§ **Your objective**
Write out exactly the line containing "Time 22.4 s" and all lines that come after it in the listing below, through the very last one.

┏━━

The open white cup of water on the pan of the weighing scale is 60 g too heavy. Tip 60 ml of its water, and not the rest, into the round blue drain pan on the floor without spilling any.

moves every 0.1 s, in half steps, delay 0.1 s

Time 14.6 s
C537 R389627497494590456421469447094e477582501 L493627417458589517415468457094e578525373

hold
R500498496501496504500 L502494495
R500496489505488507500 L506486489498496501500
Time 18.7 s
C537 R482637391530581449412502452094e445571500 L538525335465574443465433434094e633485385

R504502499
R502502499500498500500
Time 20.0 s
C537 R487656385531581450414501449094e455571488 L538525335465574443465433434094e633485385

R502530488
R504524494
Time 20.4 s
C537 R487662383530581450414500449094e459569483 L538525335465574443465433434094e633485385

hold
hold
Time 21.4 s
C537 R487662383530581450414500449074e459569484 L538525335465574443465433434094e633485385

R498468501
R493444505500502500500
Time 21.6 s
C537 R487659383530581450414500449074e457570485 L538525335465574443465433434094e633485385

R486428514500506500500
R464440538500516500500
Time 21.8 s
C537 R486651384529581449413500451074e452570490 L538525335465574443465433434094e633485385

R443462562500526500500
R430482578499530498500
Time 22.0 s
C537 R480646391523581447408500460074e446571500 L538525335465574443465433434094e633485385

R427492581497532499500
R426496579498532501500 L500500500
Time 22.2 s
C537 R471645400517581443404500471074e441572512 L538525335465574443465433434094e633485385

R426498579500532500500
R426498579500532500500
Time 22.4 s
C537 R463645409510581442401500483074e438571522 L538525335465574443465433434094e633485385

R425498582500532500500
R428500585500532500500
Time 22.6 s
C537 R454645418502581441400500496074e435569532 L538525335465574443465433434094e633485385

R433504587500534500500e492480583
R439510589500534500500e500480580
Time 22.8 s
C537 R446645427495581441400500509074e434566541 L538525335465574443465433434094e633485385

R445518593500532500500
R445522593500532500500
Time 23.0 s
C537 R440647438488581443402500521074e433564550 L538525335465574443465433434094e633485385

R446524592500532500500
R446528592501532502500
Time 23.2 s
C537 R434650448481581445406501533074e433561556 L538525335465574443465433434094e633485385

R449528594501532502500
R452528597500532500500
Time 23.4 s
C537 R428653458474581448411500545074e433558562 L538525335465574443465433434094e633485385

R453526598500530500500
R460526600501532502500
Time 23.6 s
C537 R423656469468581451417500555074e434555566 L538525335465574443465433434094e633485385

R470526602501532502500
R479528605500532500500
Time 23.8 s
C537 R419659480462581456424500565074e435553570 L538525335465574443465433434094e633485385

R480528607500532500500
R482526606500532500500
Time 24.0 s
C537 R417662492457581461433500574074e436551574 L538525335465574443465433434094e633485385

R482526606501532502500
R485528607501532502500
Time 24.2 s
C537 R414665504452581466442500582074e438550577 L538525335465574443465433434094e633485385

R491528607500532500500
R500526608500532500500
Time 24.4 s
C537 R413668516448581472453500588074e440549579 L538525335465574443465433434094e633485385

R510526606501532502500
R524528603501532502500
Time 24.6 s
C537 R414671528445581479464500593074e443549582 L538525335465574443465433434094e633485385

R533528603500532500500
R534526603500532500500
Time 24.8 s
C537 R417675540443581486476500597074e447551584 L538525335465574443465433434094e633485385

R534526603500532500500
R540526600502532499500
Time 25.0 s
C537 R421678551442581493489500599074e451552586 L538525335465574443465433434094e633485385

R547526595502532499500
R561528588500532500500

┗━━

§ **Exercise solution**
Time 22.4 s
C537 R463645409510581442401500483074e438571522 L538525335465574443465433434094e633485385

R425498582500532500500
R428500585500532500500
Time 22.6 s
C537 R454645418502581441400500496074e435569532 L538525335465574443465433434094e633485385

R433504587500534500500e492480583
R439510589500534500500e500480580
Time 22.8 s
C537 R446645427495581441400500509074e434566541 L538525335465574443465433434094e633485385

R445518593500532500500
R445522593500532500500
Time 23.0 s
C537 R440647438488581443402500521074e433564550 L538525335465574443465433434094e633485385

R446524592500532500500
R446528592501532502500
Time 23.2 s
C537 R434650448481581445406501533074e433561556 L538525335465574443465433434094e633485385

R449528594501532502500
R452528597500532500500
Time 23.4 s
C537 R428653458474581448411500545074e433558562 L538525335465574443465433434094e633485385

R453526598500530500500
R460526600501532502500
Time 23.6 s
C537 R423656469468581451417500555074e434555566 L538525335465574443465433434094e633485385

R470526602501532502500
R479528605500532500500
Time 23.8 s
C537 R419659480462581456424500565074e435553570 L538525335465574443465433434094e633485385

R480528607500532500500
R482526606500532500500
Time 24.0 s
C537 R417662492457581461433500574074e436551574 L538525335465574443465433434094e633485385

R482526606501532502500
R485528607501532502500
Time 24.2 s
C537 R414665504452581466442500582074e438550577 L538525335465574443465433434094e633485385

R491528607500532500500
R500526608500532500500
Time 24.4 s
C537 R413668516448581472453500588074e440549579 L538525335465574443465433434094e633485385

R510526606501532502500
R524528603501532502500
Time 24.6 s
C537 R414671528445581479464500593074e443549582 L538525335465574443465433434094e633485385

R533528603500532500500
R534526603500532500500
Time 24.8 s
C537 R417675540443581486476500597074e447551584 L538525335465574443465433434094e633485385

R534526603500532500500
R540526600502532499500
Time 25.0 s
C537 R421678551442581493489500599074e451552586 L538525335465574443465433434094e633485385

R547526595502532499500
R561528588500532500500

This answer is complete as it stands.